EasyJet balza in Borsa: +10% dopo l'accordo di principio sulla proposta di acquisizione di Castlelake



Nelle prime contrattazioni alla Borsa di Londra, il titolo è salito del 10,5%, sostenuto dall'offerta in contanti da 6,90 sterline per azione, che valuta EasyJet circa 5,5 miliardi di sterline. Le azioni di EasyJet hanno toccato un nuovo massimo delle ultime 52 settimane dopo che la compagnia aerea britannica ha annunciato di aver raggiunto un accordo di principio su una proposta di acquisizione migliorata da parte della società statunitense di private equity Castlelake.


La nuova proposta arriva dopo che, il mese scorso, il consiglio di amministrazione aveva respinto una precedente offerta da 4,93 miliardi di sterline. Si tratta della quinta proposta presentata da Castlelake, che ora avrà tempo fino al 3 agosto per formalizzare un'offerta vincolante oppure ritirarsi dalle trattative.

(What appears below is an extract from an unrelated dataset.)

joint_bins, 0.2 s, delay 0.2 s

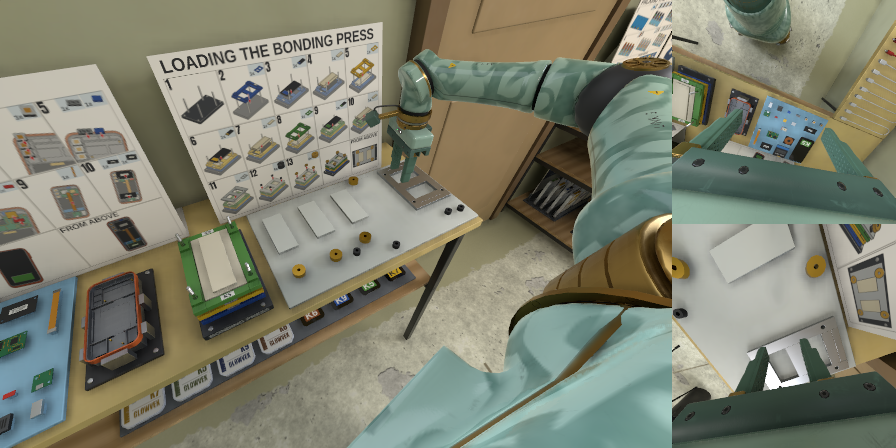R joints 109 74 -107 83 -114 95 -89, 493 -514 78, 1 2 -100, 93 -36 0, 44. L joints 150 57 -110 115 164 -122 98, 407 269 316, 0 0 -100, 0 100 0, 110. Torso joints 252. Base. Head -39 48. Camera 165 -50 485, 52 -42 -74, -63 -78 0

L'operazione si inserisce in una fase complessa per il settore del trasporto aereo, alle prese con il forte incremento dei costi del carburante legato alle tensioni geopolitiche in Medio Oriente. Nelle scorse settimane l'Associazione Internazionale del Trasporto Aereo (IATA) ha avvertito che i profitti delle compagnie aeree globali potrebbero dimezzarsi nel corso dell'anno, a causa di prezzi del jet fuel attesi in crescita di circa il 70% rispetto all'anno precedente.


Nei risultati del primo semestre dell'esercizio, pubblicati il 21 maggio, EasyJet ha riportato una perdita ante imposte di 552 milioni di sterline nei sei mesi conclusi il 31 marzo, nonostante un aumento del 12% dei ricavi, saliti a 4 miliardi di sterline. La compagnia aveva inoltre segnalato un rallentamento delle prenotazioni e previsto un aumento delle tariffe.


In una nota congiunta, EasyJet e Castlelake hanno sottolineato che il fondo statunitense intende sostenere il percorso di crescita e trasformazione della compagnia, con l'obiettivo di rafforzarne la resilienza e la competitività nel mercato europeo. Castlelake ha inoltre espresso il proprio sostegno al programma di rinnovo della flotta, considerato un elemento strategico per migliorare l'efficienza operativa e raggiungere gli obiettivi di sostenibilità nel lungo periodo.